GLOBAL - Transparency and liquidity risk have overtaken poor performance as the top concerns for institutional investors with hedge fund allocations, research shows.
A global survey from SEI and Greenwich Associates showed institutional investors remained committed to hedge funds despite investment scandals, market dislocations, and increased regulatory scrutiny.
It shoed 80% did not plan to change their hedge fund allocation in the next 12 month and 15% intended to increase their investment.
The report, The Era of the Investor: New Rules of Institutional Hedge Fund Investing, also found more than 70% had requested more detailed information from managers than they did a year ago.
The type of information sought ranged from counterparty and leverage exposure data to sector and position-level detail. More than 80% of the respondents reported a focus on funds' valuation methodologies.

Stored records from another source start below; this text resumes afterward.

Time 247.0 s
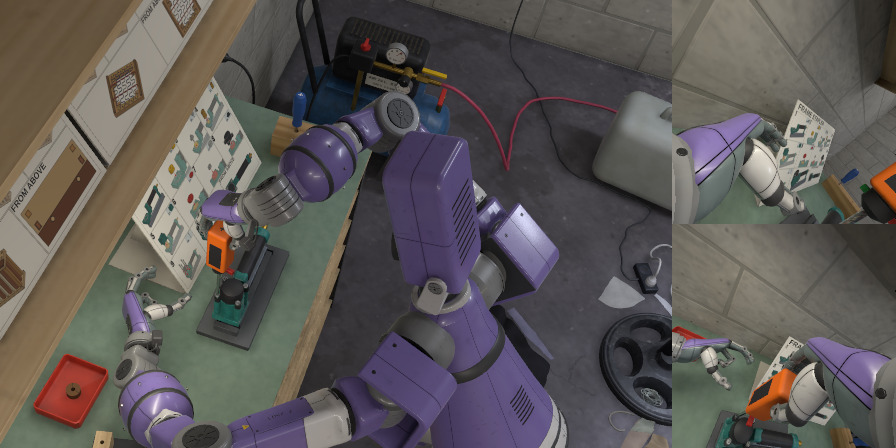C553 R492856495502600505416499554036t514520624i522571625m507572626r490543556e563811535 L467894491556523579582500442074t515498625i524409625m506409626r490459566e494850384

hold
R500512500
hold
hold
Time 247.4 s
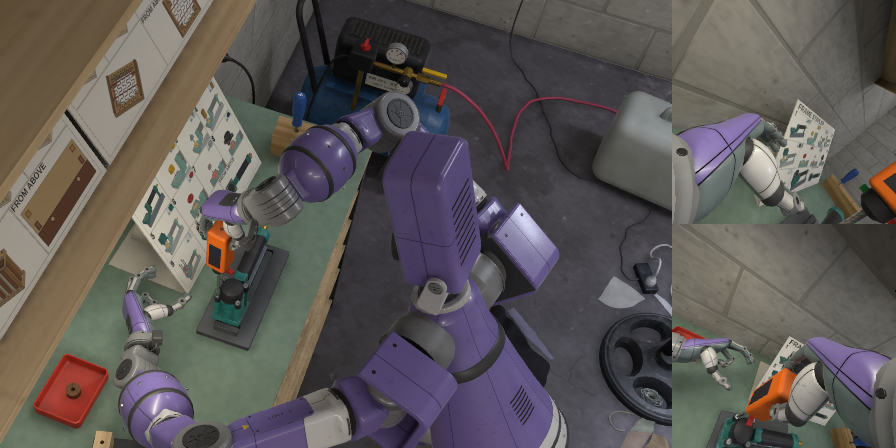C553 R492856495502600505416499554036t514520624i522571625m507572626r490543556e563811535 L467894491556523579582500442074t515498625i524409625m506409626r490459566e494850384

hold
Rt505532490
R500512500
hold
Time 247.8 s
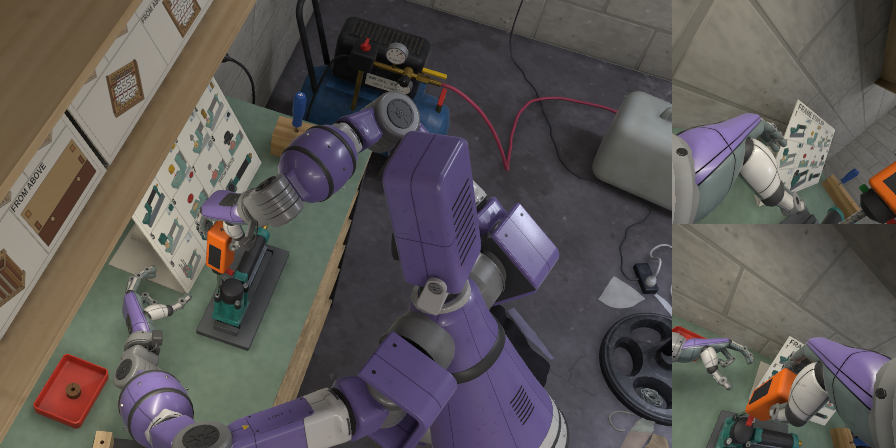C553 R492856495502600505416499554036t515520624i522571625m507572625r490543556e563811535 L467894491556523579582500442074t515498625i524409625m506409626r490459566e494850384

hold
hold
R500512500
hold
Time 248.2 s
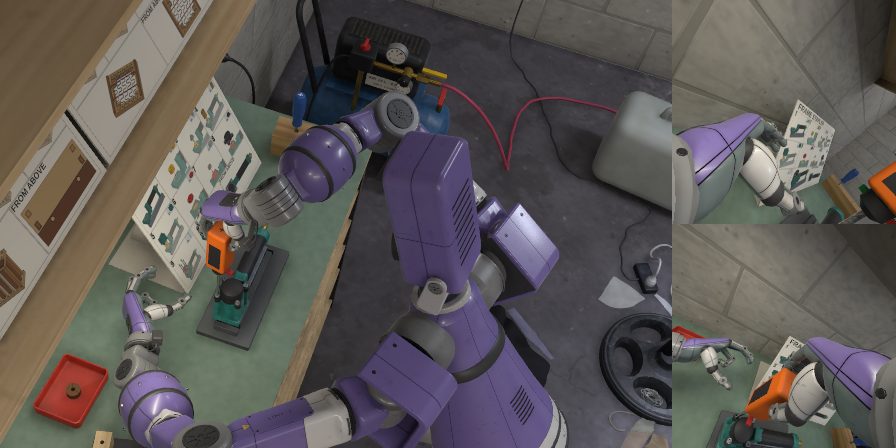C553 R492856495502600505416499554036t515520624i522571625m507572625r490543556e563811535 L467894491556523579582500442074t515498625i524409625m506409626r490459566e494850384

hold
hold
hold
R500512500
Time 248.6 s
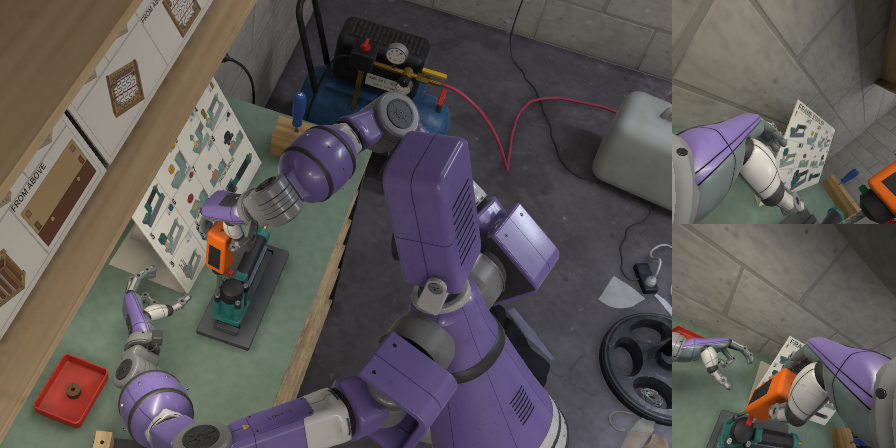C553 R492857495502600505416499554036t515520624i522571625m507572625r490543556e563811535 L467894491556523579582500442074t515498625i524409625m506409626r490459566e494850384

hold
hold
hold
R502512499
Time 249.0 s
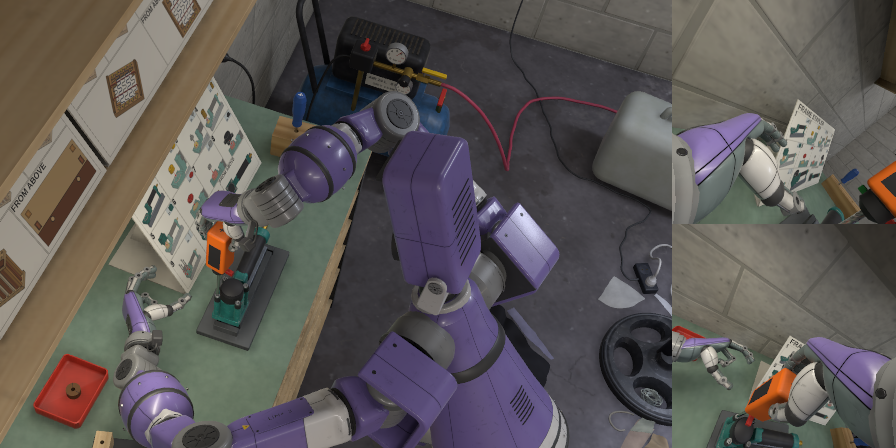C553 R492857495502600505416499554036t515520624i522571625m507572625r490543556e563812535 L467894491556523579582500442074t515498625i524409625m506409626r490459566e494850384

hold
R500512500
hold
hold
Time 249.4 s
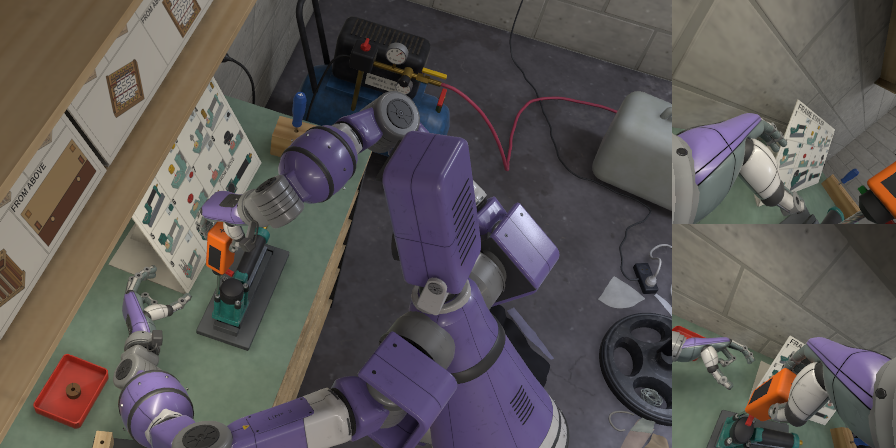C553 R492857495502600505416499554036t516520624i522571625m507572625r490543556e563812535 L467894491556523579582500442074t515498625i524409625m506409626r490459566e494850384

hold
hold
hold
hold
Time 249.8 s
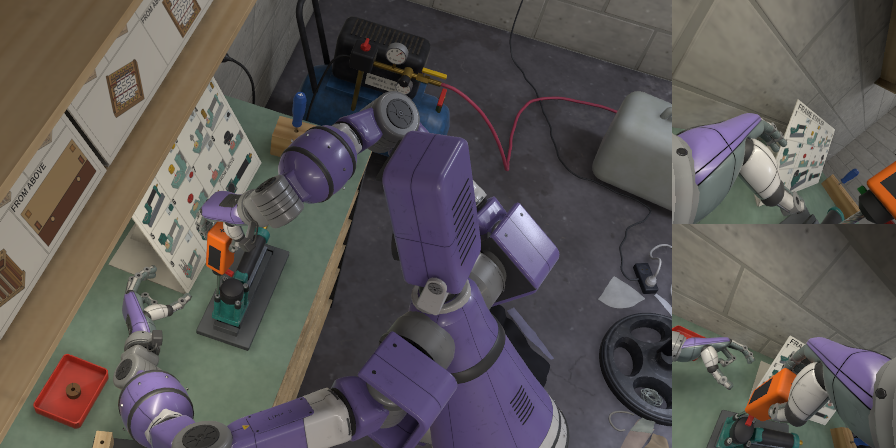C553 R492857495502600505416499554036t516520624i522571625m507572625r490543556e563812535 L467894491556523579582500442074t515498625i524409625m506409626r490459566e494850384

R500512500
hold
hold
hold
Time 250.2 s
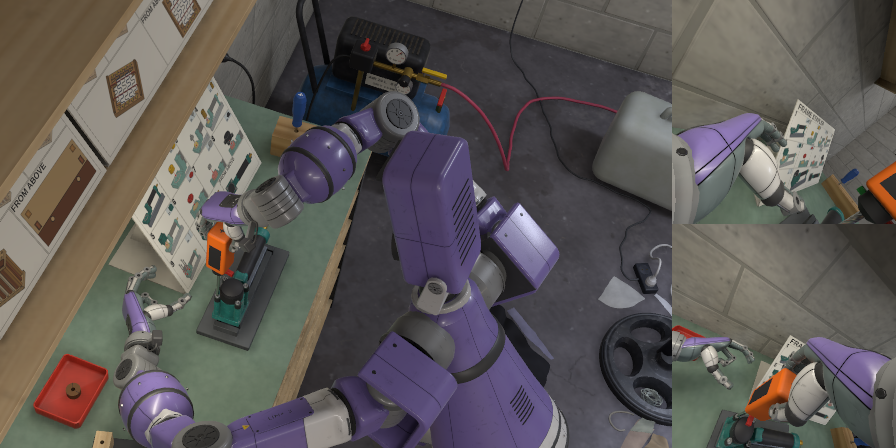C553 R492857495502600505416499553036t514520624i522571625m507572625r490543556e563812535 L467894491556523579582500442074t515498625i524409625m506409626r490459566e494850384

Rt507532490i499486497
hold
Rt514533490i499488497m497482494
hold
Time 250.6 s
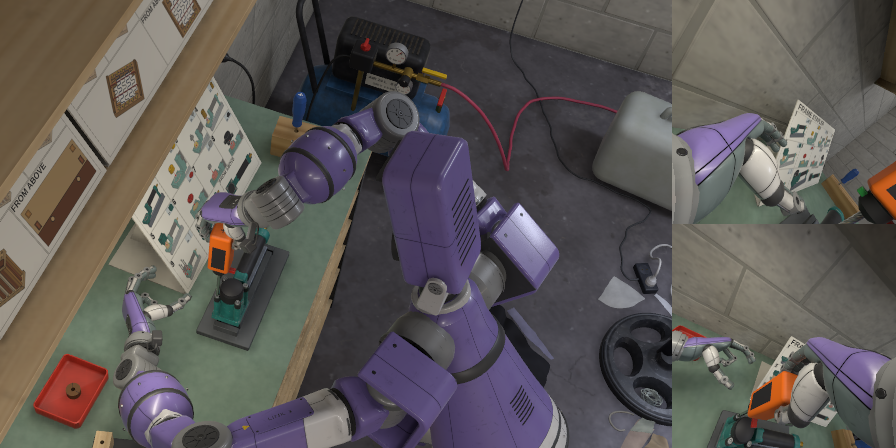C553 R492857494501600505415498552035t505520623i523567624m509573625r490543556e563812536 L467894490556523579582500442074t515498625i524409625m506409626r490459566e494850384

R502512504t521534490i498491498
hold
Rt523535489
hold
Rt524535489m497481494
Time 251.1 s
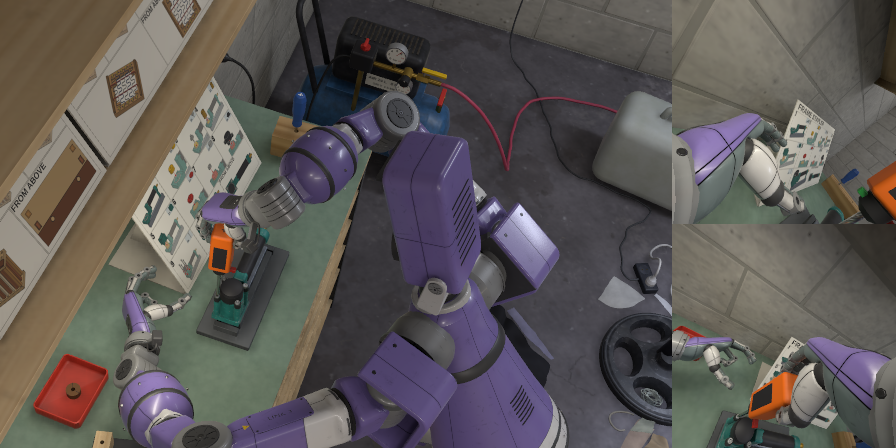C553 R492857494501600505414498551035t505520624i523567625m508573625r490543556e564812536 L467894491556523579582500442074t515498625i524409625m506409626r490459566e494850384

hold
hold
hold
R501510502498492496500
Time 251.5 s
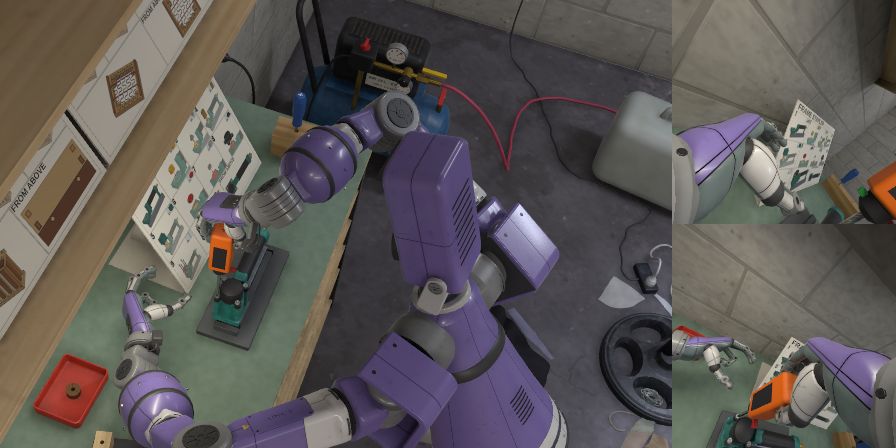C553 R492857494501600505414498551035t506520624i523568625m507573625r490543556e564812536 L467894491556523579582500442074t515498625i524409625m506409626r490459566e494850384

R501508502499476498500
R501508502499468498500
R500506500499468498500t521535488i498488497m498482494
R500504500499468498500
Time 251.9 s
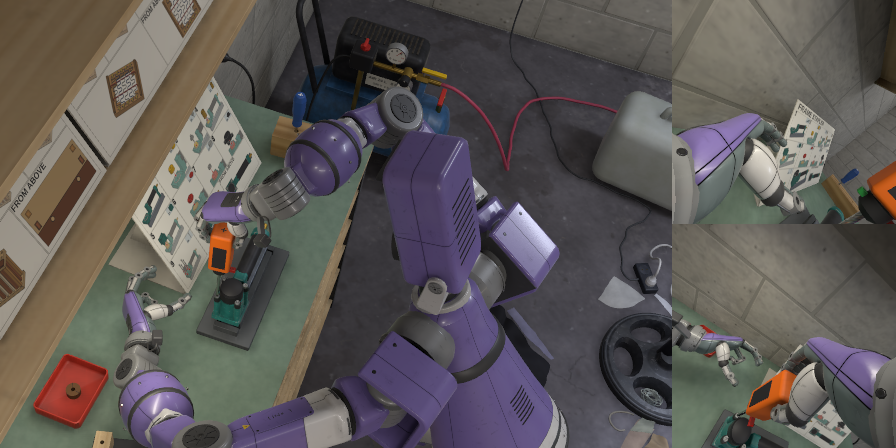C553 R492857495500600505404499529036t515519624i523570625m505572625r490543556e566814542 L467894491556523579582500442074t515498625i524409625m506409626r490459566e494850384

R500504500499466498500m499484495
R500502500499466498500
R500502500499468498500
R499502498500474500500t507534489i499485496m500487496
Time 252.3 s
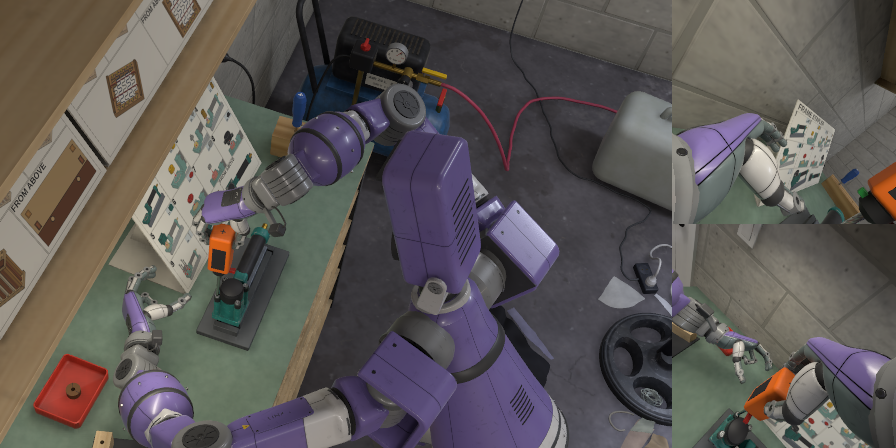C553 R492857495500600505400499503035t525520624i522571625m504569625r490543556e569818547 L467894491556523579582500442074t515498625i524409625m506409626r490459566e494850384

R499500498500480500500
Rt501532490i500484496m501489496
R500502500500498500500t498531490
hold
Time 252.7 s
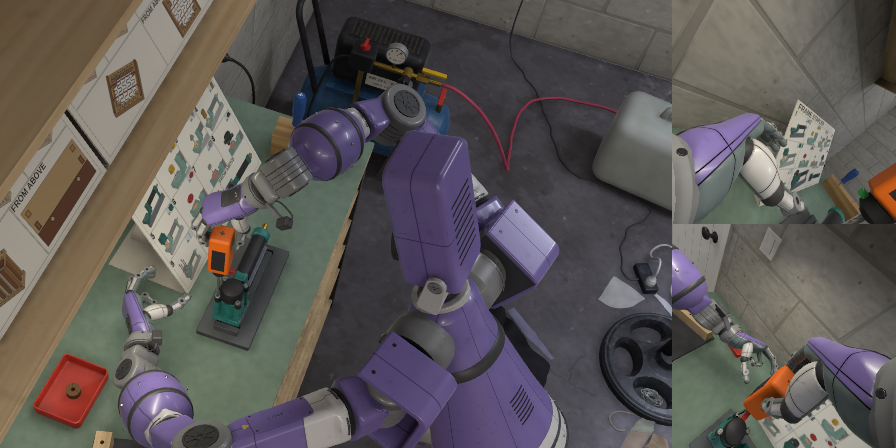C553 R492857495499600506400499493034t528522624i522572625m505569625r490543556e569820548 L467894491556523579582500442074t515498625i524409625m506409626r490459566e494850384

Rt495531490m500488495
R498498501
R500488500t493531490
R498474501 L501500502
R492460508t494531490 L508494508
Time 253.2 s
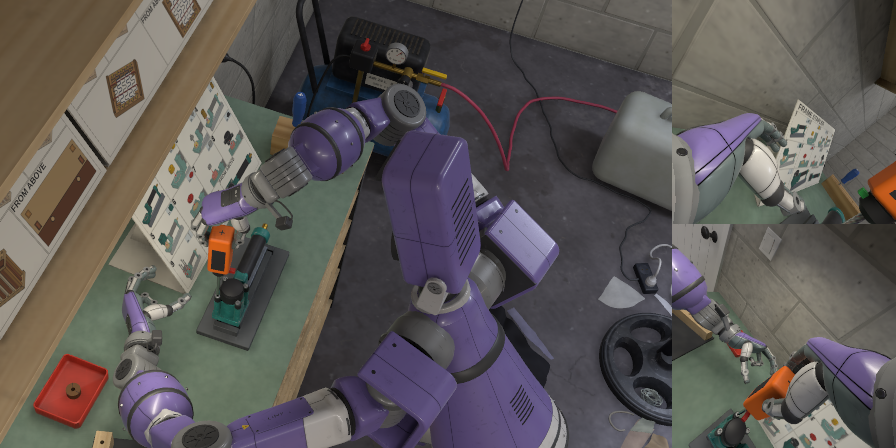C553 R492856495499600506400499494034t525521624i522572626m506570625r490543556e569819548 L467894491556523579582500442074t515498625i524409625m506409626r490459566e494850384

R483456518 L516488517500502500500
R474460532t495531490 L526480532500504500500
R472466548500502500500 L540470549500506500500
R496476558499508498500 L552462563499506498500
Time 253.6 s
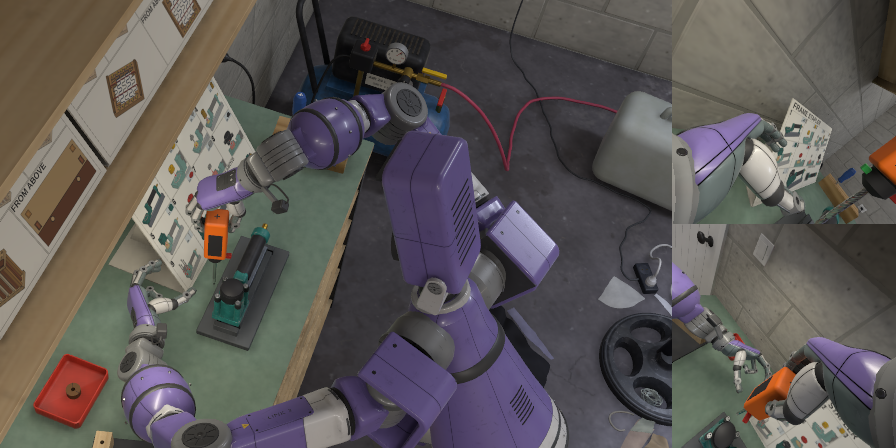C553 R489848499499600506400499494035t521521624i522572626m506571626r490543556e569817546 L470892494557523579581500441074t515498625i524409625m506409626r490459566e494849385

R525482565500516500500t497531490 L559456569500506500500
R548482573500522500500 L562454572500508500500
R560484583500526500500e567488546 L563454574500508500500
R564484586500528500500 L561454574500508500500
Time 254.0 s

Investors also continued to exert influence on fee structures, as nearly one in five respondents reported negotiating fee arrangements different than the standard "2 and 20" for single-manager funds and "1 and 10" for funds of hedge funds over the last year.
SEI said the report showed the need for "hedge fund managers to institutionalise responses to transparency demands and to demonstrate clear sources of alpha to retain and gain assets among an increasingly demanding institutional investor base".
SEI investment manager services division managing director Phil Masterson said investors remain committed to hedge funds - but that commitment comes with increased expectations.
He added: "The balance of power has clearly shifted and managers must meet the growing demand for transparency and increase their focus on operational effectiveness if they want to be successful in this ‘era of the investor.'"
SEI said institutional investors were focused on a manager's ability to identify and clearly explain the alpha source from which the performance is derived. It added another critical factor in manager selection was compliance infrastructure, with nearly 50% citing it as "very important."
Independent administration and a separation of investment management and operations management roles were also identified as high-ranking factors in manager selection.
The survey revealed investors were also concerned with issues such as liquidity risk, valuation methodology, and whether performance characteristics are in line with stated strategies.